NEW YORK — Citigroup's strategy of slimming down and focusing on a few core businesses is paying off.
The New York bank reported third quarter earnings rose 74 percent in the third quarter, to $3.8 billion, due to lower losses from loans and an accounting gain. Its international consumer lending business grew in Asia and Latin America. The bank also decided to keep its credit card partnership with retailers as that business improved.
The improvement in Citi's earnings come as the buildings of financial institutions are being stormed by protesters of the Occupy Wall Street movement. Two dozen people were arrested after they entered a Citibank branch in New York on Saturday and refused to leave.
Last week Vikram Pandit, CEO of Citigroup, said he understands the sentiments of the protesters and was willing to meet with them. Citi spokesman Edward Skyler said no one had reached out from the organizers to talk with Pandit yet.
Citi's earnings were better than Wall Street analysts expected. Citi's stock rose 1.4 percent to $28.80 as of 11:15 a.m., even as other banks stocks fell as part of a broad decline on the stock market. Citi is the nation's third-biggest bank measured by assets.
Citi's losses from bad loans fell 41 percent during the quarter to $4.5 billion as defaults fell from its credit card loans for Citi-branded cards. That allowed Citi to add $1.4 billion to its earnings from credit reserves it set aside for deeper losses.
Citi's income also included a $1.9 billion accounting gain related to its credit holdings. The paper gains are related to a drop in the value of banks' liabilities, which have to be recorded as an earnings gain according to accounting rules.
The New York bank earned $1.23 per share and its revenue edged up 1 percent to $20.86 billion.

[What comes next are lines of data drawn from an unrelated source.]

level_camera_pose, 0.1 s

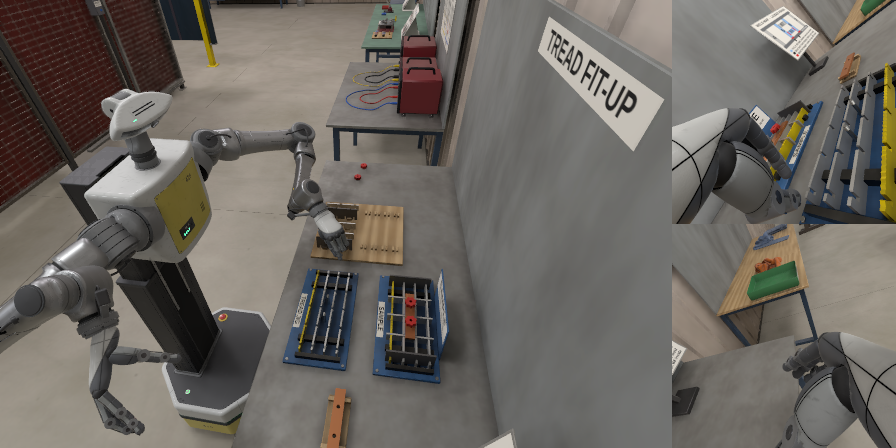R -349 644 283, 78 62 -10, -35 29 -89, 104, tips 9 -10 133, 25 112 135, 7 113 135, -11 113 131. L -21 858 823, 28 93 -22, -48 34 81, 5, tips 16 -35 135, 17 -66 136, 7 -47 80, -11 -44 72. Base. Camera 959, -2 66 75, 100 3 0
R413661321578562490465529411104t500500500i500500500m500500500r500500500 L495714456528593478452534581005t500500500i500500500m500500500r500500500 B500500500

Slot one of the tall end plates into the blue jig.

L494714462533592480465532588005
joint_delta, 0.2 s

Excluding the gain, the earnings were equivalent to 84 cents per share. Analysts surveyed by FactSet predicted Citigroup would earn 82 cents per share. Excluding the accounting gain, Citi's revenue fell 8 percent from the same period last year.
The bank's international consumer business increased 10 percent due to growth in Asia and Latin America.

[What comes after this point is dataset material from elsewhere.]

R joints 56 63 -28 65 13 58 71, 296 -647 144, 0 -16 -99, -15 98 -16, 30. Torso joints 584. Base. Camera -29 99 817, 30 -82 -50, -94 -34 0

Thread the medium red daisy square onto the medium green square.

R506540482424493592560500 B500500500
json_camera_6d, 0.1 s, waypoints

Its North American consumer business fell 9 percent from a year ago due mainly to lower average balances on its credit cards. Revenue in the card business also fell due to regulations that limit the ways banks can increase interest rates and fees.
Citi said it now plans to hold on to its private-label credit card unit, which issues cards in partnership with retail stores. Earlier Citi had said it was planning to either sell or pare down the unit. Pandit said in an internal memo to employees the business earned $2.2 billion so far this year as delinquencies declined.

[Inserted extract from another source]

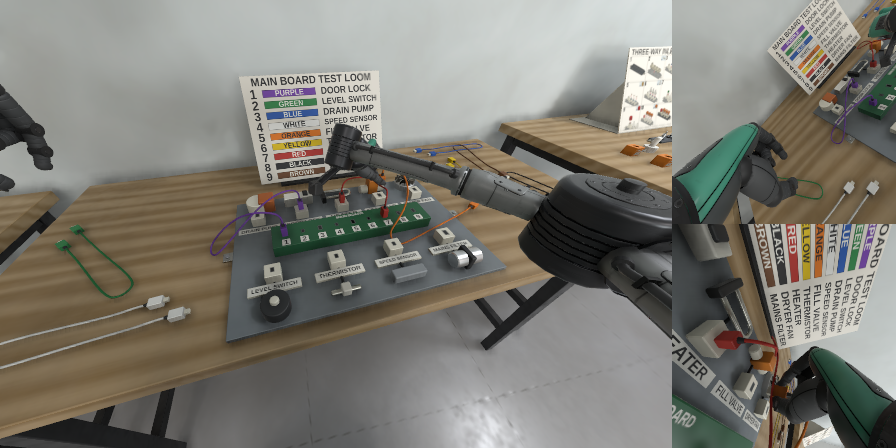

Citi said its stock and bond trading business was hurt by uncertainty in financial markets due to the debt crisis in Europe and a downgrade of the U.S. government's credit rating in August.
Fixed income revenues fell 33 percent to $2.3 billion, and equity revenue fell 73 percent to $289 million. Investment banking revenue fell 21 percent as fewer companies issued stocks and bonds or made acquisitions.